Desert elephants have been seen venturing to the coast to surf the dunes and create their own symphony. We track elephants on foot - they're always around the bend, judging by fresh elephant droppings, until the sun reflecting in a canyon of clay "castles" beats us back. Our vehicles soon turn back as well, as an unexplored river bed that might leave them stuck amid lion tracks becomes too forbidding near sunset. No tow trucks here.

But the greatest survivors here are the Himba tribe, some of whom reside just outside the park. Scattered across northern Namibia, they comprise less than one percent of the population. They haven't changed their nomadic lifestyle in centuries, raising cattle and living in huts of dung and sand with goat innards drying on the roof for some delicacy I manage to miss.

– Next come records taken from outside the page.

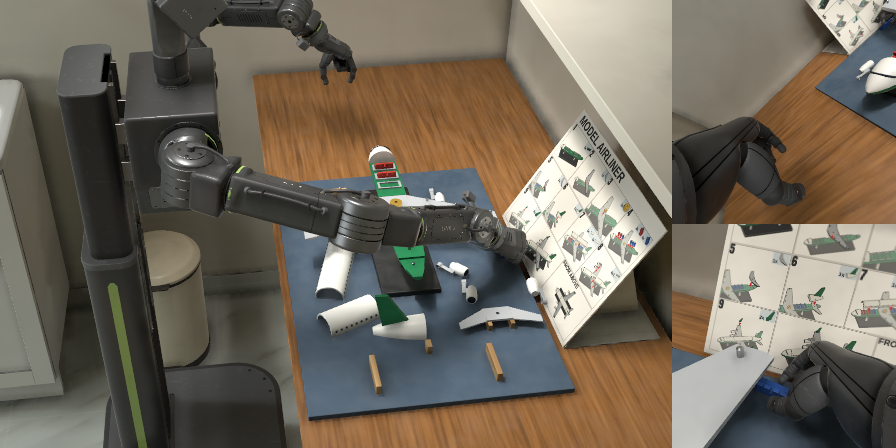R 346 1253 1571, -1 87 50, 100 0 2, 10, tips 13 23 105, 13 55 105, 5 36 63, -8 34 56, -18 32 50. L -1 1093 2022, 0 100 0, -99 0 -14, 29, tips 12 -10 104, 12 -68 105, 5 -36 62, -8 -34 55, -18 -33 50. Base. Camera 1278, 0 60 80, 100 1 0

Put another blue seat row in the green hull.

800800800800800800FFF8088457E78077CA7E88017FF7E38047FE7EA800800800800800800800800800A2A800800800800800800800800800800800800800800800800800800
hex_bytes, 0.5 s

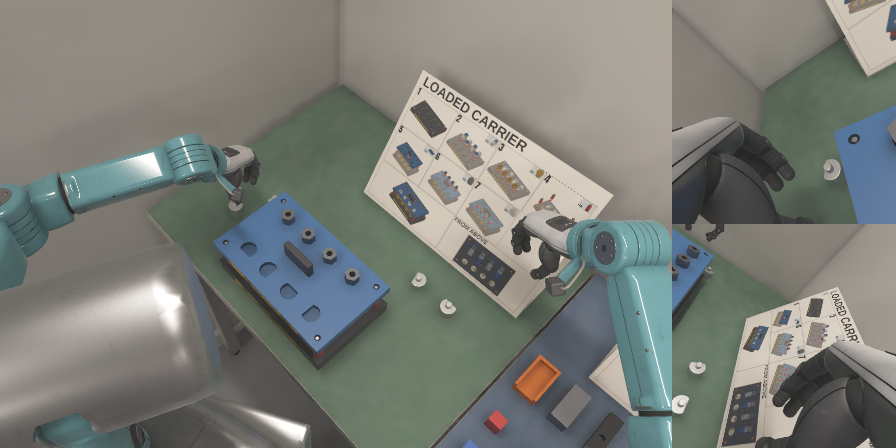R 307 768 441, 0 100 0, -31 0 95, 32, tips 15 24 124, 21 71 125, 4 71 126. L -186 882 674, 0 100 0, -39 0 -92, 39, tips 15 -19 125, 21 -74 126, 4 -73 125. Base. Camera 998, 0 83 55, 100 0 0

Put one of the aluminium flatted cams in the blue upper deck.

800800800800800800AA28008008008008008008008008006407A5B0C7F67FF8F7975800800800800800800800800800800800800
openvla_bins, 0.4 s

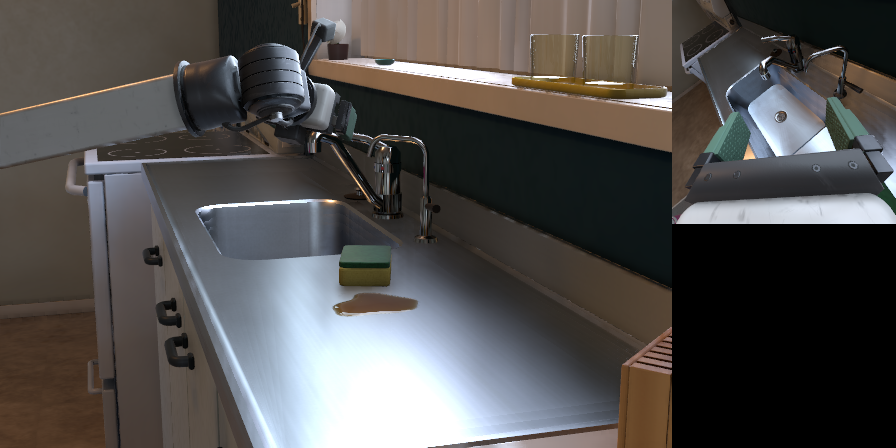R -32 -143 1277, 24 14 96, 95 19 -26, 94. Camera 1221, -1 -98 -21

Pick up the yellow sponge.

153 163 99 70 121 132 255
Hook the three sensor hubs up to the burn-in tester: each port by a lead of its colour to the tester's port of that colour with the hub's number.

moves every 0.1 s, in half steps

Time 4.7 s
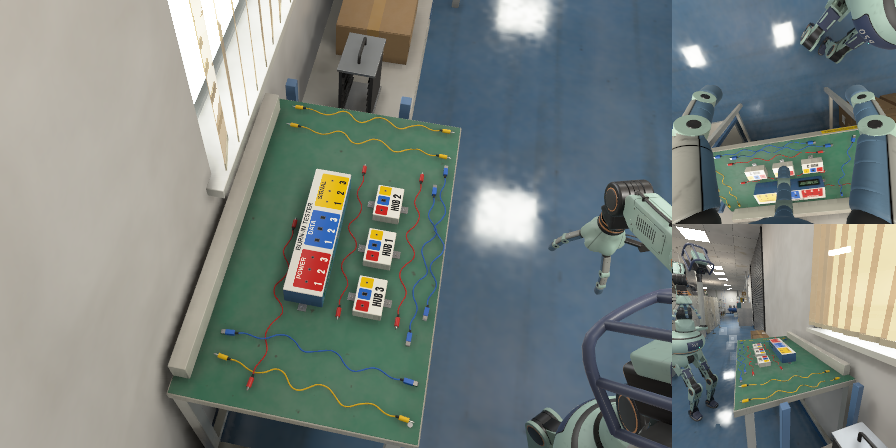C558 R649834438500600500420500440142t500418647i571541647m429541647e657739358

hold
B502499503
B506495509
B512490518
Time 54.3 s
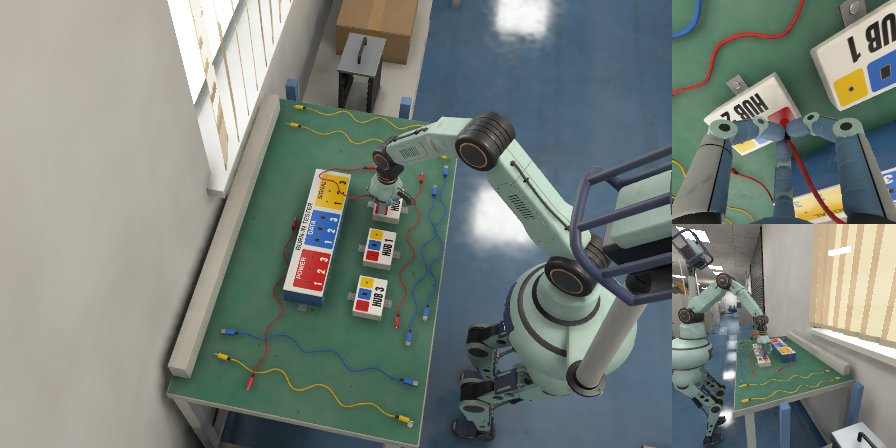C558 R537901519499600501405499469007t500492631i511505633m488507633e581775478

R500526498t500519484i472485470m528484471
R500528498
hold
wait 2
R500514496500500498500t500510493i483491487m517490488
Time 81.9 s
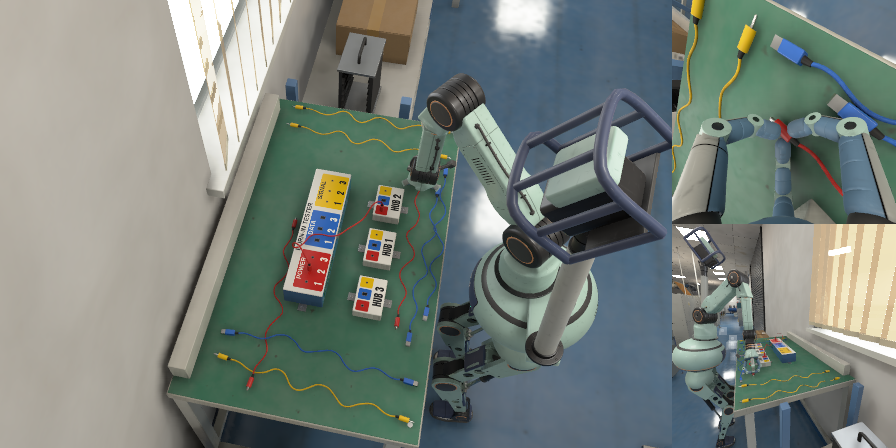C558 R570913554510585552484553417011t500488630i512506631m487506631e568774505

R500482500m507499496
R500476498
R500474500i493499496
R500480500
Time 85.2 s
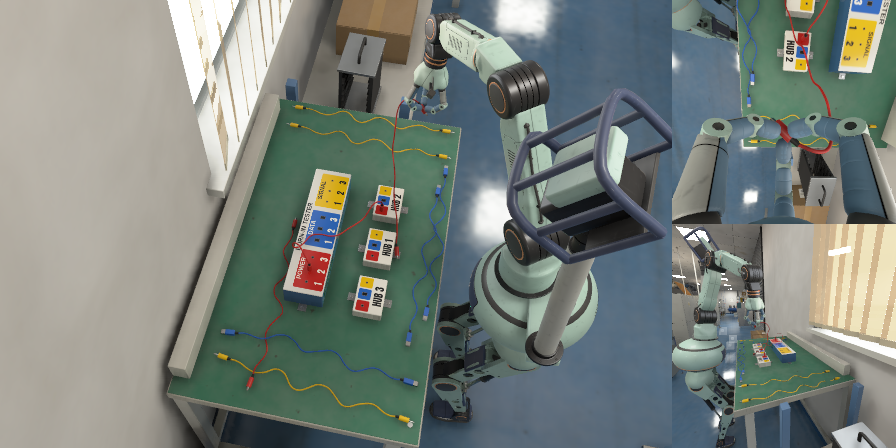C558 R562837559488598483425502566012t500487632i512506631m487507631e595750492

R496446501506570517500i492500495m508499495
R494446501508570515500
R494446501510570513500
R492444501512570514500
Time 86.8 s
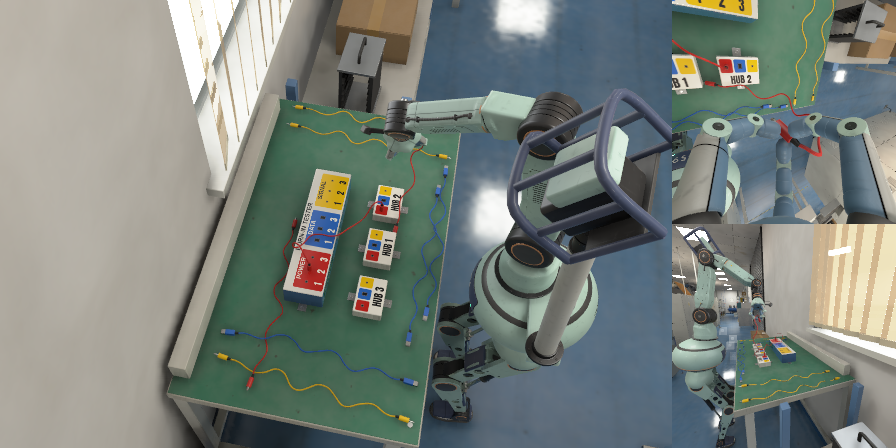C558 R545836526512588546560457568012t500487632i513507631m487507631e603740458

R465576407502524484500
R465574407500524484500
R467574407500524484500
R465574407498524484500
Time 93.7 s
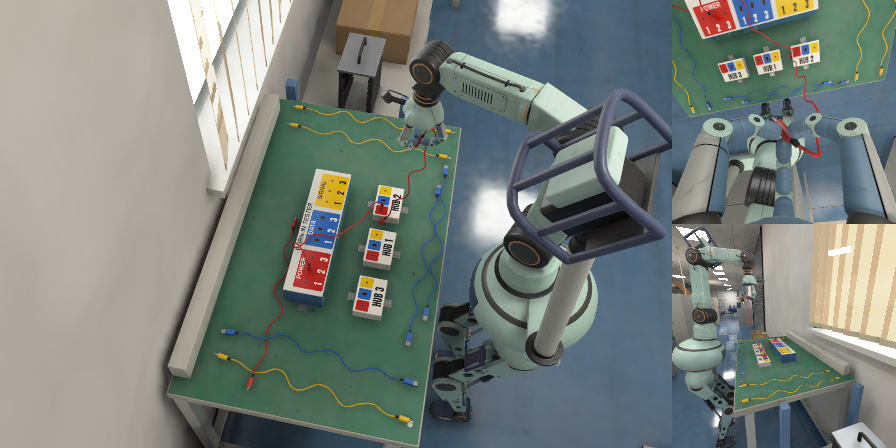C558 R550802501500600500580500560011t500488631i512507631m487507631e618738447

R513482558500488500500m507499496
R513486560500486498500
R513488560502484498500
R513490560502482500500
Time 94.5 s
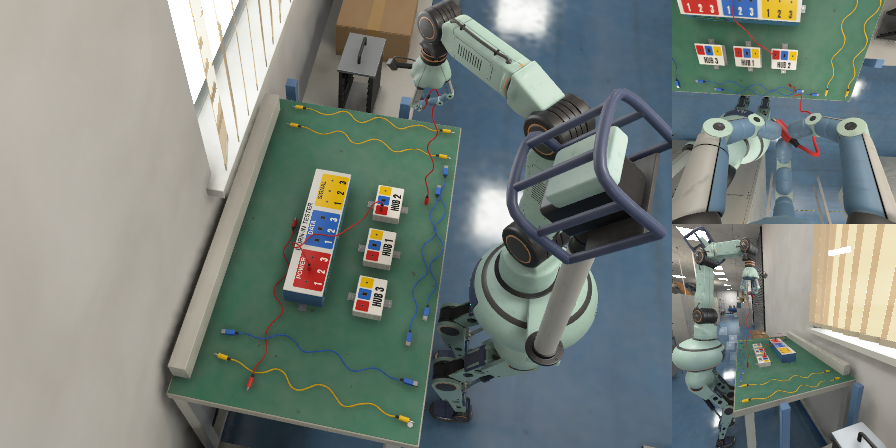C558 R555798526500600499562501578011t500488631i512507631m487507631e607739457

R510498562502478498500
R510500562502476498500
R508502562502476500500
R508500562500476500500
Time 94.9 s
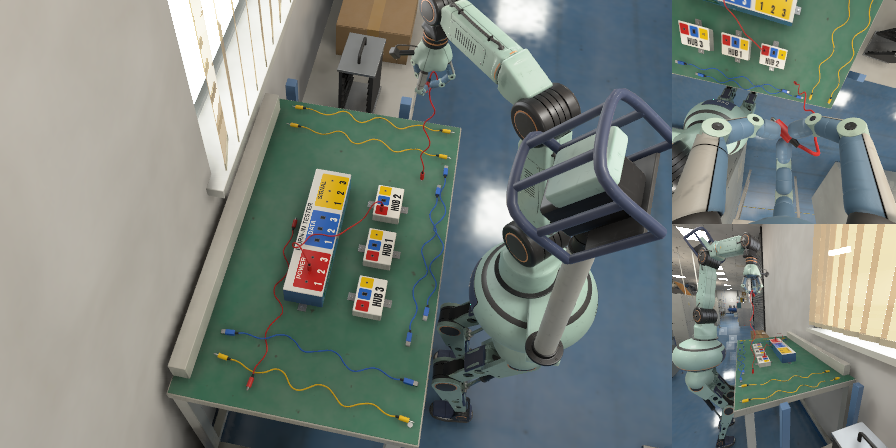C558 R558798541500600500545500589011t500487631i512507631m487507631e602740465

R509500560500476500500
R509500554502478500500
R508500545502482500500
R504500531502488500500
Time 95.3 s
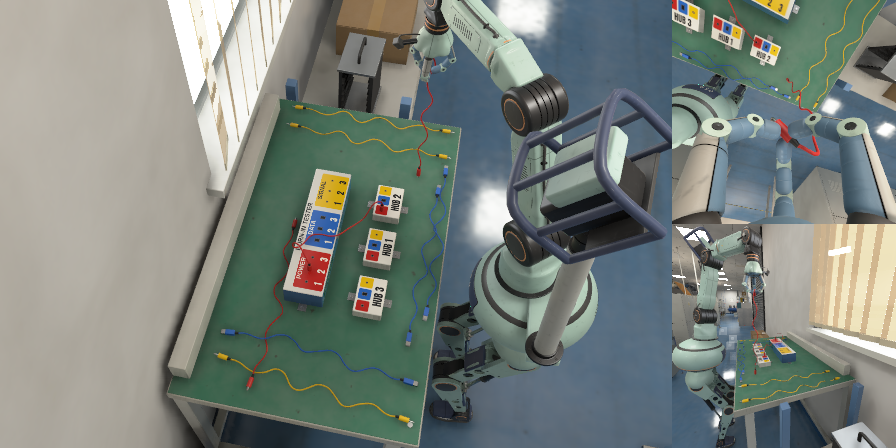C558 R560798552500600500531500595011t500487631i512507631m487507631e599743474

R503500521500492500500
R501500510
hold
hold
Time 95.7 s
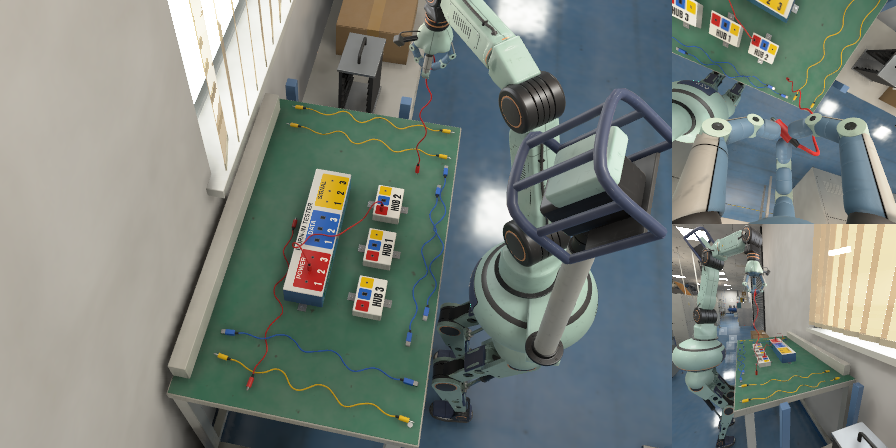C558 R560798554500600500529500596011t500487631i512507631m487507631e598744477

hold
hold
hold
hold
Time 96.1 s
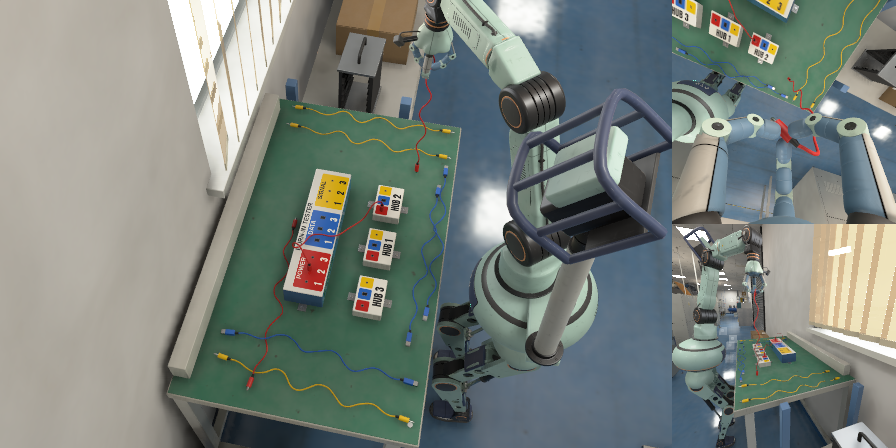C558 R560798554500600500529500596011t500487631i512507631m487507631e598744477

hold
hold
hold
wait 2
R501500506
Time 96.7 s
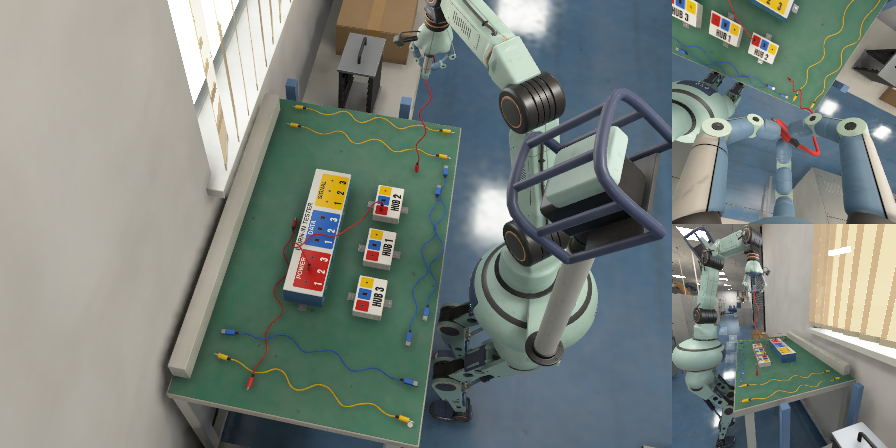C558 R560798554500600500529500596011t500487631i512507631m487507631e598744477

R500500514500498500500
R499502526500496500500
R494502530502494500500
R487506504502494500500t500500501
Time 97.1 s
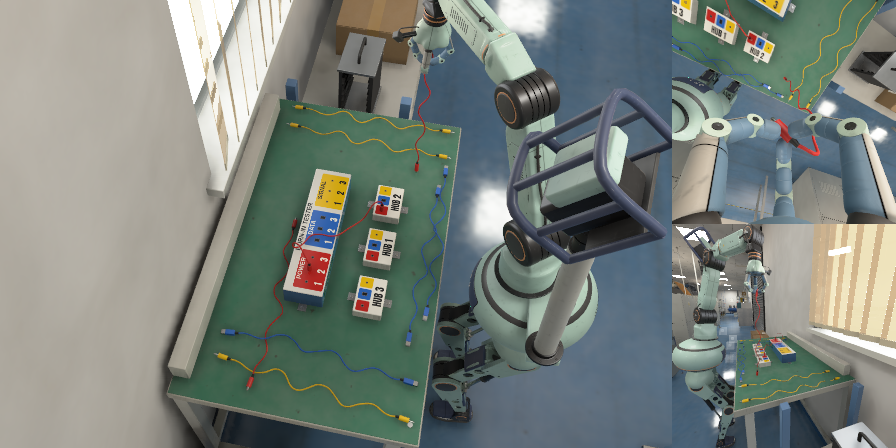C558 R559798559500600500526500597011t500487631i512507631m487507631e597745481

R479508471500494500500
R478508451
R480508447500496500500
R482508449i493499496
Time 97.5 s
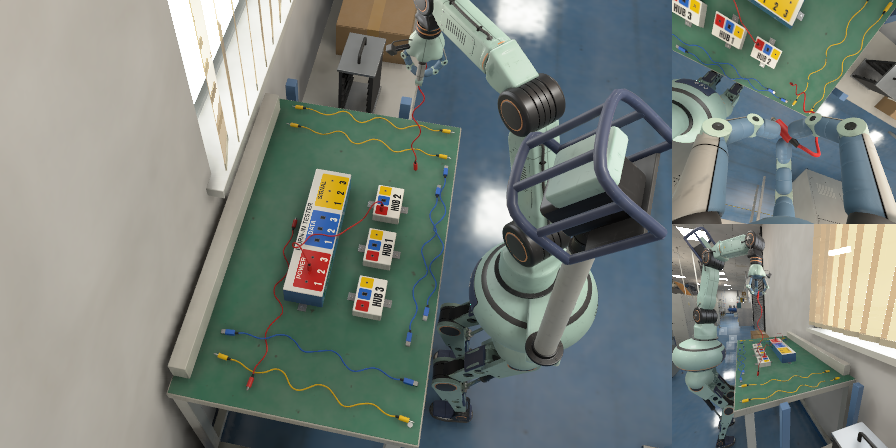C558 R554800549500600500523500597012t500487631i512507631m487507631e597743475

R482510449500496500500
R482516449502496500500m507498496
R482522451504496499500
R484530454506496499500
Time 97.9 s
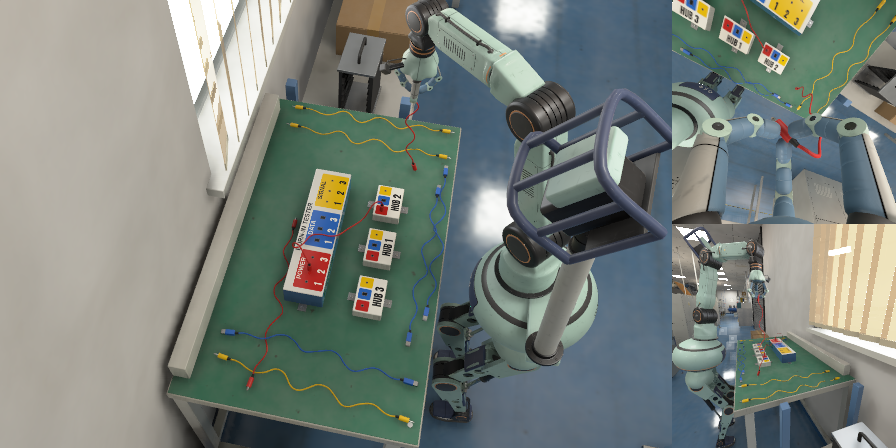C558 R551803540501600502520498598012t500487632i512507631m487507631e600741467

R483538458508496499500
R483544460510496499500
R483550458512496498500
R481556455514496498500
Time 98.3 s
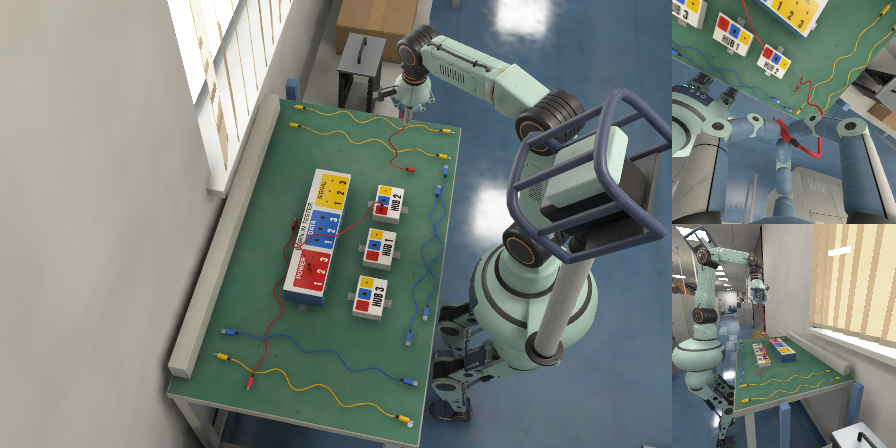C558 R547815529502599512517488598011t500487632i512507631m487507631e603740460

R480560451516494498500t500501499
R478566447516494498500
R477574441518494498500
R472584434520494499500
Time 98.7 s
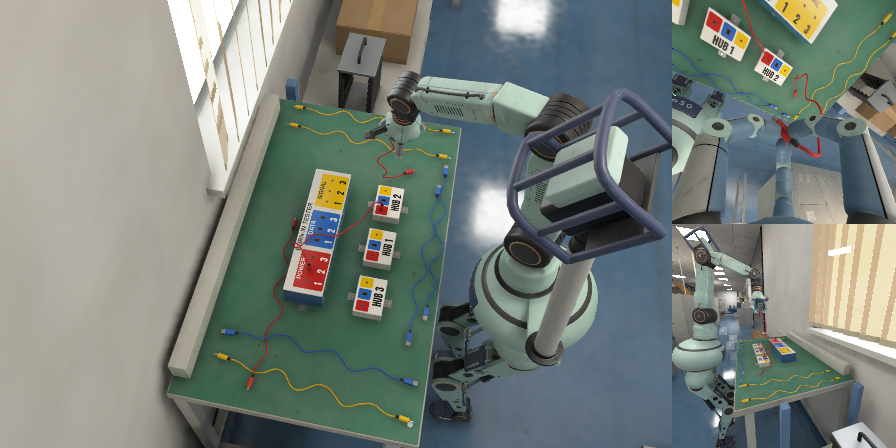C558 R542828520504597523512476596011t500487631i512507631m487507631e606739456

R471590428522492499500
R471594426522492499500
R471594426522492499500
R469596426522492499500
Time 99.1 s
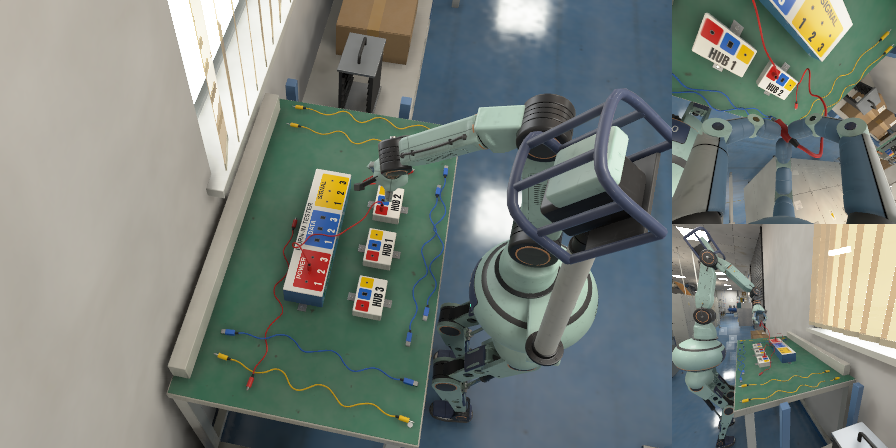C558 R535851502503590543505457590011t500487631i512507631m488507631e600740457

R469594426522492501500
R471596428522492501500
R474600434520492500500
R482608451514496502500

The women are particularly impressive, wearing only goatskin aprons and jewelry, glowing red from a mixture of ochre, an iron ore, mixed with rancid butter, rubbed daily over every square inch, their braided hair coated with mud and hardened like a helmet. These women work hard while the men count their cattle. Their beauty is not one of desolation, but of robust physical strength and a meticulously tended traditional appearance that, say anthropologists, maintains the manner in which they are valued, as well as a hedge of continuity against the vagaries of less-than-stellar modern life.


Contrasts in shadows
It's hard to know what to wish for the Himba. Their refined beauty is well-framed by the harsher beauty behind them. The world is spinning fast, but they have gotten off. No debates over broadband here. But horrors such as the diamond wars farther north in Angola, the heartbreak of AIDS orphans, tribal conflicts, and deprivation magnified by an envy of wealth have missed the Himba in this neck of Namibia. The elements in their neighborhood are so tough that no one hungers for their land — it's safety in lack of numbers.

A drought — the term is relative here — killed enough cattle a couple decades ago to drive some Himba into the towns. They didn't fare well; alcoholism and prostitution were often the byproducts of culture shock. Much farther east, a proposed dam threatens the Himba way of life. But at the Skeleton Coast the bet is that if you drop by in 50 years, or 100, the headman's progeny will still be tending the holy fire, a smoldering log that helps enlist departed paternal ancestors to intercede with their creator. Spartan though the Himba camp is, don't walk on the large, bare expanse between that holy fire at the headman's hut and the corral. You'll disturb a sacred force.